De meeste aanbieders in de zorg voor mensen met een verstandelijke beperking schrijven op een onderbouwde manier psychofarmaca voor, waardoor onnodig gebruik van medicatie wordt voorkomen. Bovendien zet de helft van de zorgaanbieders stappen om het gebruik verder terug te dringen.
Dit concludeert de Inspectie Gezondheidszorg en Jeugd (IGJ) op basis van een onderzoek bij veertig grote en kleine instellingen in de gehandicaptenzorg.
Minister Hugo de Jonge (VWS) heeft de Tweede Kamer middels een brief op de hoogte gesteld van de resultaten van het IGJ-onderzoek. “In het veld zijn goede stappen gezet in het bewust gebruiken van psychofarmaca”, schrijft De Jonge. “Dit draagt zeer zeker bij aan de ambitie om het oneigenlijk psychofarmacagebruik terug te dringen naar nul.”
Cliënten in de gehandicaptenzorg krijgen geregeld en langdurig psychofarmaca. De werkzaamheid is echter beperkt en de bijwerkingen zijn aanzienlijk. Cliënten kunnen door de medicatie suf worden en bijvoorbeeld een hogere bloeddruk krijgen of overgewicht. Daarnaast is er een verhoogd risico op vallen, beroerte en longontsteking. Binnen de gehandicaptenzorg is een aantal zorgaanbieders daarom bezig om het gebruik van psychofarmaca te beperken.

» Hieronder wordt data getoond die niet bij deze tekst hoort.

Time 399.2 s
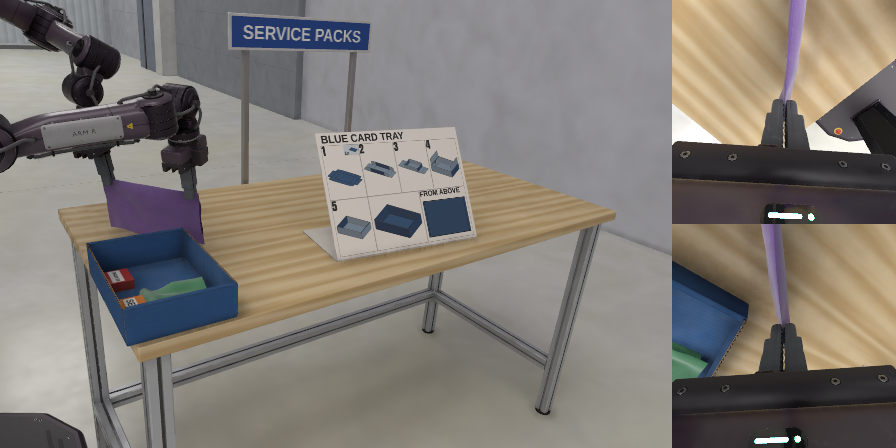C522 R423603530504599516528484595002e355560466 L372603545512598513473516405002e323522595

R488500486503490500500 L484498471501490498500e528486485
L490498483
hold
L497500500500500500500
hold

Dertig van de veertig zorgaanbieders schrijven op een onderbouwde manier psychofarmaca voor, constateert de IGJ. “We zien dat artsen, verpleegkundig specialisten en apothekers de rol van cultuurdrager innemen om het belang van onderbouwd voorschrijven in de organisatie uit te dragen”, zegt Korrie Louwes, hoofdinspecteur van de inspectie.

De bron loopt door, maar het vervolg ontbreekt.